For all the public rancour that surrounded Di Canio, he could not undermine Roberto De Fanti, the director of football unearthed in a restaurant in London. That was the new plan of Ellis Short, the Sunderland owner, a structure to encourage continuity and keep transfers away from the manager. Di Canio bit his tongue in the summer when Tom Huddlestone was offered less money by De Fanti than he was already on at Tottenham. The midfielder joined Hull. Di Canio ranted and raged. Nothing changed. Di Canio was sacked.
Earlier this month De Fanti, who signed 14 players for around £30m in the summer in another ill-advised Sunderland spending spree, was also sacked. He has yet to be replaced. Poyet returned to Brighton to sign the midfielder Liam Bridcutt yesterday. He was instrumental in the acquisition of the left-back Marcos Alonso from Fiorentina and the central defender Santiago Vergini.
To win a boardroom battle after the carnage of Di Canio is testament to Poyet’s political skill. He is a manager Kinnear and Ashley are both believed to rate. Losing just once in the last 14 games has added to his rising star.
The Sunderland dressing room today will be small, hot and claustrophobic. There is little air, the ceiling is low. That is not accidental. It used to be the base for Newcastle, but they moved to a bigger, more luxurious changing area in 2007 and last summer the home dressing room was given the full treatment. Black-and-white pictures of club legends Bobby Moncur and Jackie Milburn adorn the walls. Each player has his own personal code to a safe in his own locker. Yohan Cabaye’s is now vacant, a small man with great talent and a huge personality. How the French players react to his departure may well determine Pardew’s own future. He must unlock Hatem Ben Arfa, a player he has not trusted this season.

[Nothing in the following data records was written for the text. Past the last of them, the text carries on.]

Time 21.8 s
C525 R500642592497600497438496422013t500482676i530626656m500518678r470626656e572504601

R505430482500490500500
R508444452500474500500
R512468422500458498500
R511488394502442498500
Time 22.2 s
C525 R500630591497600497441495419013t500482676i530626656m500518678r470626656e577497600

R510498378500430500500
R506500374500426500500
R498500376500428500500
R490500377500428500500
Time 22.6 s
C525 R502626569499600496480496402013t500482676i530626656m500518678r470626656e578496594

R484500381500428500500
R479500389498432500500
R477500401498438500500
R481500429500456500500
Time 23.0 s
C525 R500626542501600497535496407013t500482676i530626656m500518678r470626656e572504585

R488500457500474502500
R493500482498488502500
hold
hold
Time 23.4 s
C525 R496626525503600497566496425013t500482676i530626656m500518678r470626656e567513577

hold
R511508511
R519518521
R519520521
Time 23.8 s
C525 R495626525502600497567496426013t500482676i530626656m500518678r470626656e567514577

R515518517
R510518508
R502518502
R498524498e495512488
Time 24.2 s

“If you were to say his time is upon him you wouldn’t be far wrong,” adds Pardew. “Sometimes I think people look at him and assume he’s super-confident the way he plays, that he has cast-iron confidence about what he can do, but I don’t think he actually is like that. I think he does worry about the game and his responsibilities. That has to be taken into account. I don’t want to heap too much pressure on him.”
He has no choice. In his bid to avoid becoming the first Newcastle manager since 1924 to lose three successive Tyne-Wear derbies, Pardew is likely to turn to Ben Arfa and Sammy Ameobi, two players he has given 11 Premier League starts this season.
There was a dejected acceptance by Pardew on Thursday that he must now build his third team as Newcastle manager. He has been in charge for just over three years. Continuity is impossible with a club philosophy that a respected Newcastle fans’ website compared on Tuesday to Crewe Alexandra. He adds: “I can’t argue where we are in the table: eighth. That’s our average position over all the years of the Premier League. How can we better it? That’s what I want to try and do.”
At the end of the tunnel to the St James’ Park turf is a short flight of uphill steps. They will seem bigger today for the home side, who dare not stumble.